Mining jams into pollution: how Waze data helps estimating air pollution in large cities
MetadataShow full item record
Air pollution has been a growing worry of international medical organizations and governments due its relation with a large number of respiratory diseases, among other effects. This work proposes an open, crowdsourced, scalable methodology to model spatial air pollution in cities worldwide. We use both Waze and Open Street Maps data to construct a collection of features aimed to model car emissions in (large) cities. Waze data carries information about all jammed road segments of a region for every two minutes and Open Street Maps (OSM) is an open source, detailed, dynamically updated, spatial database of mapped features. Our model is trained using data from a 30 sq km region of Oakland, California in the United States of America.
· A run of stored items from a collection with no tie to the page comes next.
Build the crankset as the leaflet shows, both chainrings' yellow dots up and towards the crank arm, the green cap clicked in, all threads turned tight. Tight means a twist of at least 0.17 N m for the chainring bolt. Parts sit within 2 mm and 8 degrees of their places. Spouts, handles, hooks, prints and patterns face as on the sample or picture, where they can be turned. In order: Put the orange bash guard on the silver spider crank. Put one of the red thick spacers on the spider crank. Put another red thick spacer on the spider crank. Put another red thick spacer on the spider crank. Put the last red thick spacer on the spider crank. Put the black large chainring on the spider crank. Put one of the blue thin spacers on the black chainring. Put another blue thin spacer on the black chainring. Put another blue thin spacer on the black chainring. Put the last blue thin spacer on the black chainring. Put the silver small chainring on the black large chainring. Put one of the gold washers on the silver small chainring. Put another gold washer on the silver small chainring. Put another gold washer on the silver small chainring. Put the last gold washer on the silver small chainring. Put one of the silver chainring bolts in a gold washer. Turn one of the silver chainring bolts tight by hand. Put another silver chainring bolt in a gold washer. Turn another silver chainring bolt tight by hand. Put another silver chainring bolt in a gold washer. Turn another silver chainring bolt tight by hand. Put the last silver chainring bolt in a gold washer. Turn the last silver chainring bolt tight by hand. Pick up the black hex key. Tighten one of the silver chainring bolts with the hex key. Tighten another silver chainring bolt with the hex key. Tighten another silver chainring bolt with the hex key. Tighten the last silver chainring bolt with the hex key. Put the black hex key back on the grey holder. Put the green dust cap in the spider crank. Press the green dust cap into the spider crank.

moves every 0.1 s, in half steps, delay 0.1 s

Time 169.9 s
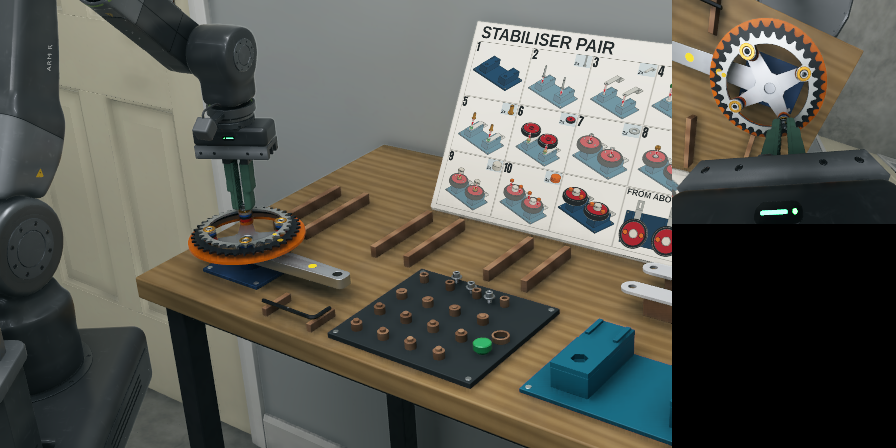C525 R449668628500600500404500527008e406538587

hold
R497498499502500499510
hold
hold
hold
The dependent variables are the annual concentration of fine grained black carbon, nitric oxide, and nitrogen dioxide. The features are aggregated in hexagons with a 173 meters edge. We notice that pollutant concentration between hexagons follows a power law and high concentration is associated with the presence of highways. We estimate four models: simple linear regression where the only feature is the presence of a highway in the hexagon, multiple linear regression, random forest, and XGBoost. The latter yields better results in the validation set for black carbon, NO and NO2. Finally, we extrapolate the model for Montevideo, Uruguay and observe adherence to what is expected in practice.